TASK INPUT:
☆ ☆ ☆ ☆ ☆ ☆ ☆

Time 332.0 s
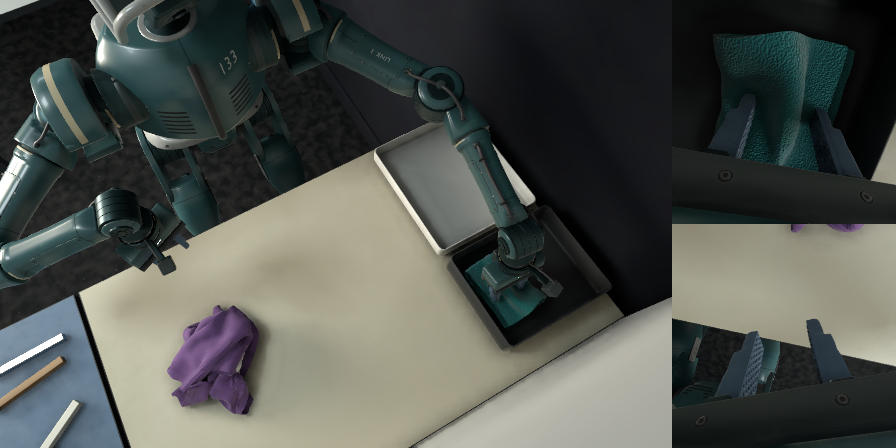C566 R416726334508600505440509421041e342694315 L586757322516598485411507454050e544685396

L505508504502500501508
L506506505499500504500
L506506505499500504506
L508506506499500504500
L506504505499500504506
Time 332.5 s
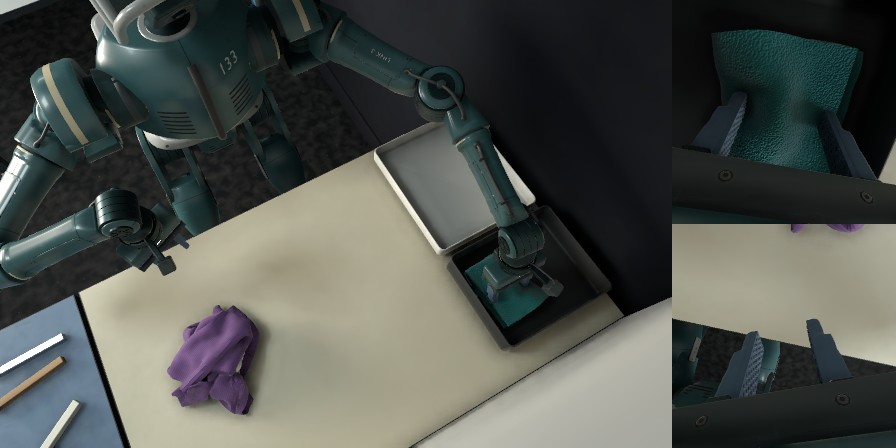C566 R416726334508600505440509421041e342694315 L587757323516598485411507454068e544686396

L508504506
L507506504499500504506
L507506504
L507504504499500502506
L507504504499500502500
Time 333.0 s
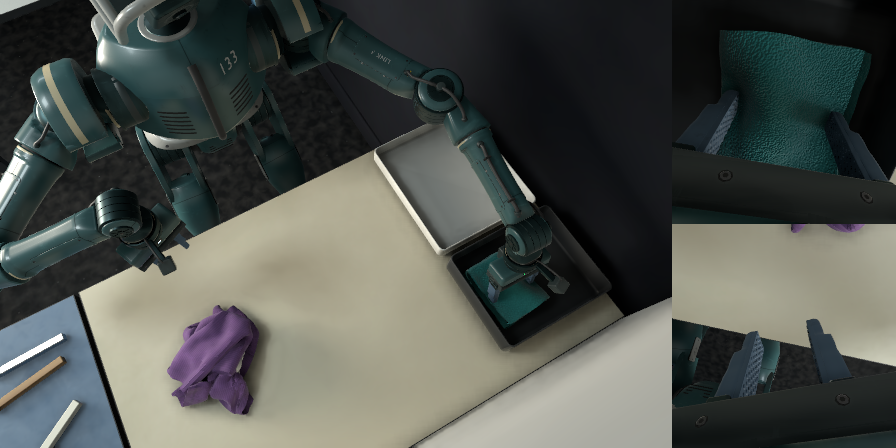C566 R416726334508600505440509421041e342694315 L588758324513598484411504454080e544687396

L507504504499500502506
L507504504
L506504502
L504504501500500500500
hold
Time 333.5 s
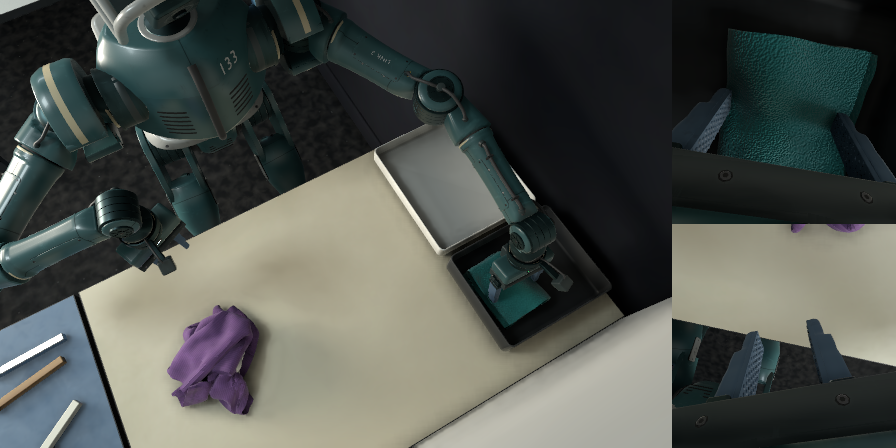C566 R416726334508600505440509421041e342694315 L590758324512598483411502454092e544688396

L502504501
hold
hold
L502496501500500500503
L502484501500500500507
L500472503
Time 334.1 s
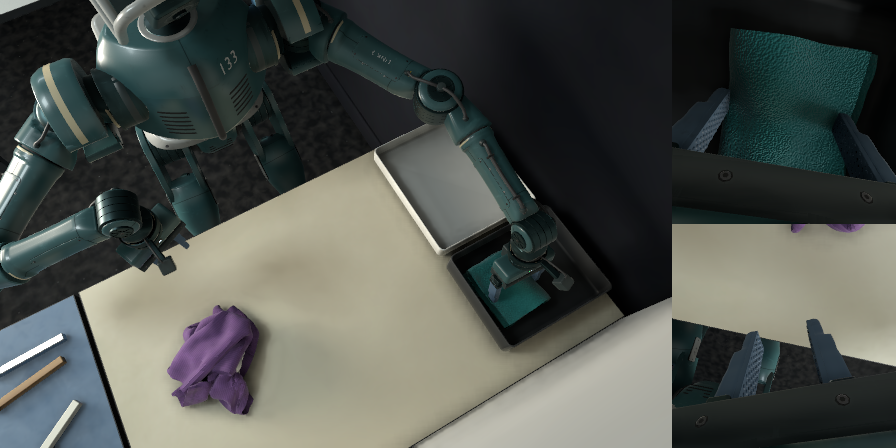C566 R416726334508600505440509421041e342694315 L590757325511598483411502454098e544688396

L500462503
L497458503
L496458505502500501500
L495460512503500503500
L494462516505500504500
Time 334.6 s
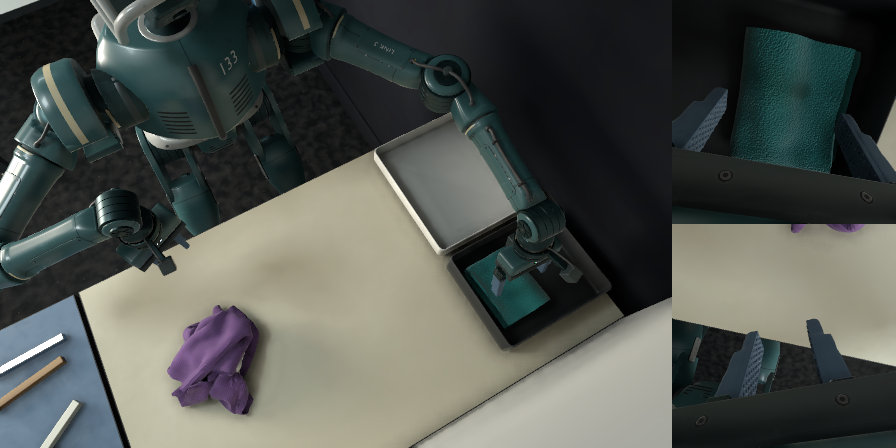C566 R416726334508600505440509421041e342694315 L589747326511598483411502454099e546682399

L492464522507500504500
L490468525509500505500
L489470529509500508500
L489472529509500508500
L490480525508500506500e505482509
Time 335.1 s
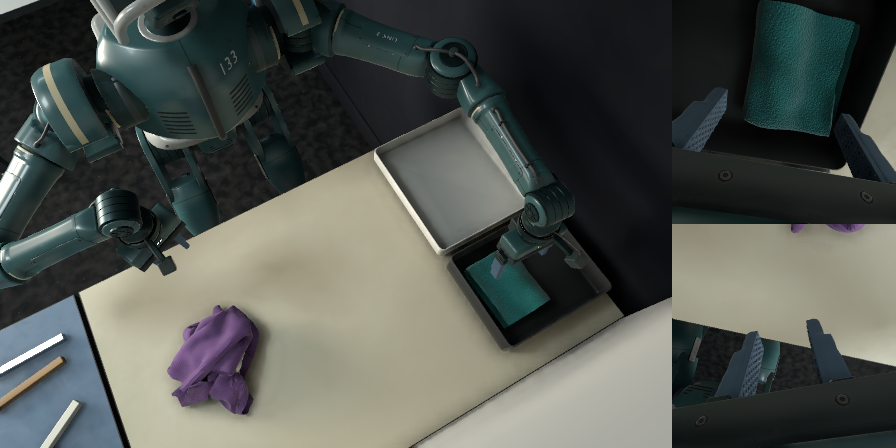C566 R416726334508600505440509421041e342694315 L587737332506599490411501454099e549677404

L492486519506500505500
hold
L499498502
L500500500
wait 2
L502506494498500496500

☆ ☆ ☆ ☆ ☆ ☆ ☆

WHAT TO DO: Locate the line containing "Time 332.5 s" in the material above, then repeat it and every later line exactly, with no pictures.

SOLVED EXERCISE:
Time 332.5 s
C566 R416726334508600505440509421041e342694315 L587757323516598485411507454068e544686396

L508504506
L507506504499500504506
L507506504
L507504504499500502506
L507504504499500502500
Time 333.0 s
C566 R416726334508600505440509421041e342694315 L588758324513598484411504454080e544687396

L507504504499500502506
L507504504
L506504502
L504504501500500500500
hold
Time 333.5 s
C566 R416726334508600505440509421041e342694315 L590758324512598483411502454092e544688396

L502504501
hold
hold
L502496501500500500503
L502484501500500500507
L500472503
Time 334.1 s
C566 R416726334508600505440509421041e342694315 L590757325511598483411502454098e544688396

L500462503
L497458503
L496458505502500501500
L495460512503500503500
L494462516505500504500
Time 334.6 s
C566 R416726334508600505440509421041e342694315 L589747326511598483411502454099e546682399

L492464522507500504500
L490468525509500505500
L489470529509500508500
L489472529509500508500
L490480525508500506500e505482509
Time 335.1 s
C566 R416726334508600505440509421041e342694315 L587737332506599490411501454099e549677404

L492486519506500505500
hold
L499498502
L500500500
wait 2
L502506494498500496500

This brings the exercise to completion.